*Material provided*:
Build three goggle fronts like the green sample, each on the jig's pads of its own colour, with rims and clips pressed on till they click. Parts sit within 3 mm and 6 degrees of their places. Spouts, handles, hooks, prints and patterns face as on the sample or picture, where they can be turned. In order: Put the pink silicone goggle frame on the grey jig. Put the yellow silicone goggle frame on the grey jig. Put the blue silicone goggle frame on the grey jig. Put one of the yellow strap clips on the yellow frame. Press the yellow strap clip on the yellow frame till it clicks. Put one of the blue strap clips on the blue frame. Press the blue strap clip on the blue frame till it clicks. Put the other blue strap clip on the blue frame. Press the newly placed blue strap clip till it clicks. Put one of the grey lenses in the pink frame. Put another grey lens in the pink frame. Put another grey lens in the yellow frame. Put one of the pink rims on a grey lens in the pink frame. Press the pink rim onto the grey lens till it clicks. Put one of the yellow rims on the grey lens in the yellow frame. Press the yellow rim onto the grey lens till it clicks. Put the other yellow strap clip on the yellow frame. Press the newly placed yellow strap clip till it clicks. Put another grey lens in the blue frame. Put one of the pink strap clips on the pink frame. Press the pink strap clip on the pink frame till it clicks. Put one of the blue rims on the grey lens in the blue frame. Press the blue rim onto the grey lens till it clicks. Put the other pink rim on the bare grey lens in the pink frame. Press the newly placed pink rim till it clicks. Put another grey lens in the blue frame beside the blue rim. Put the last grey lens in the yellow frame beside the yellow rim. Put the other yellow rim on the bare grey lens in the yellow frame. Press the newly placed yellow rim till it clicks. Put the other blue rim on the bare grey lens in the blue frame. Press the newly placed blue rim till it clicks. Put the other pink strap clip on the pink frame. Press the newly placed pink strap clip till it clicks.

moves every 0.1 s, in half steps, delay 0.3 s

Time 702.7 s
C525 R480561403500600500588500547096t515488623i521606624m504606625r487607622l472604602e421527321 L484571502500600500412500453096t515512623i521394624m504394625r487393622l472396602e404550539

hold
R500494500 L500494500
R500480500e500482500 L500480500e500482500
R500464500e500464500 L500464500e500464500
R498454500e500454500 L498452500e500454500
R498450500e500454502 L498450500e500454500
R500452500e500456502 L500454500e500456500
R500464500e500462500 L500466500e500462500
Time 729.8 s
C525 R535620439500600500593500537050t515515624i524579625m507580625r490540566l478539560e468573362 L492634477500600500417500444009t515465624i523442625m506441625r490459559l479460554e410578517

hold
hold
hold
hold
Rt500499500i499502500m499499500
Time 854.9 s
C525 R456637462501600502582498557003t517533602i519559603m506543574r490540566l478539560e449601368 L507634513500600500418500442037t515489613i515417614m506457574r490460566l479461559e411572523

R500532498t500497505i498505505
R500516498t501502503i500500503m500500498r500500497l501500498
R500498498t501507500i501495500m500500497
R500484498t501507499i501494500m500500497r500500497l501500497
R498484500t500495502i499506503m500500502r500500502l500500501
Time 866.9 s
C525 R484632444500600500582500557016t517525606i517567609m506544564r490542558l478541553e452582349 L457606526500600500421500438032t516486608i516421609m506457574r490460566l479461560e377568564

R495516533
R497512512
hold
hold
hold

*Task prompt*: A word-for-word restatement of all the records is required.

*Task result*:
Build three goggle fronts like the green sample, each on the jig's pads of its own colour, with rims and clips pressed on till they click. Parts sit within 3 mm and 6 degrees of their places. Spouts, handles, hooks, prints and patterns face as on the sample or picture, where they can be turned. In order: Put the pink silicone goggle frame on the grey jig. Put the yellow silicone goggle frame on the grey jig. Put the blue silicone goggle frame on the grey jig. Put one of the yellow strap clips on the yellow frame. Press the yellow strap clip on the yellow frame till it clicks. Put one of the blue strap clips on the blue frame. Press the blue strap clip on the blue frame till it clicks. Put the other blue strap clip on the blue frame. Press the newly placed blue strap clip till it clicks. Put one of the grey lenses in the pink frame. Put another grey lens in the pink frame. Put another grey lens in the yellow frame. Put one of the pink rims on a grey lens in the pink frame. Press the pink rim onto the grey lens till it clicks. Put one of the yellow rims on the grey lens in the yellow frame. Press the yellow rim onto the grey lens till it clicks. Put the other yellow strap clip on the yellow frame. Press the newly placed yellow strap clip till it clicks. Put another grey lens in the blue frame. Put one of the pink strap clips on the pink frame. Press the pink strap clip on the pink frame till it clicks. Put one of the blue rims on the grey lens in the blue frame. Press the blue rim onto the grey lens till it clicks. Put the other pink rim on the bare grey lens in the pink frame. Press the newly placed pink rim till it clicks. Put another grey lens in the blue frame beside the blue rim. Put the last grey lens in the yellow frame beside the yellow rim. Put the other yellow rim on the bare grey lens in the yellow frame. Press the newly placed yellow rim till it clicks. Put the other blue rim on the bare grey lens in the blue frame. Press the newly placed blue rim till it clicks. Put the other pink strap clip on the pink frame. Press the newly placed pink strap clip till it clicks.

moves every 0.1 s, in half steps, delay 0.3 s

Time 702.7 s
C525 R480561403500600500588500547096t515488623i521606624m504606625r487607622l472604602e421527321 L484571502500600500412500453096t515512623i521394624m504394625r487393622l472396602e404550539

hold
R500494500 L500494500
R500480500e500482500 L500480500e500482500
R500464500e500464500 L500464500e500464500
R498454500e500454500 L498452500e500454500
R498450500e500454502 L498450500e500454500
R500452500e500456502 L500454500e500456500
R500464500e500462500 L500466500e500462500
Time 729.8 s
C525 R535620439500600500593500537050t515515624i524579625m507580625r490540566l478539560e468573362 L492634477500600500417500444009t515465624i523442625m506441625r490459559l479460554e410578517

hold
hold
hold
hold
Rt500499500i499502500m499499500
Time 854.9 s
C525 R456637462501600502582498557003t517533602i519559603m506543574r490540566l478539560e449601368 L507634513500600500418500442037t515489613i515417614m506457574r490460566l479461559e411572523

R500532498t500497505i498505505
R500516498t501502503i500500503m500500498r500500497l501500498
R500498498t501507500i501495500m500500497
R500484498t501507499i501494500m500500497r500500497l501500497
R498484500t500495502i499506503m500500502r500500502l500500501
Time 866.9 s
C525 R484632444500600500582500557016t517525606i517567609m506544564r490542558l478541553e452582349 L457606526500600500421500438032t516486608i516421609m506457574r490460566l479461560e377568564

R495516533
R497512512
hold
hold
hold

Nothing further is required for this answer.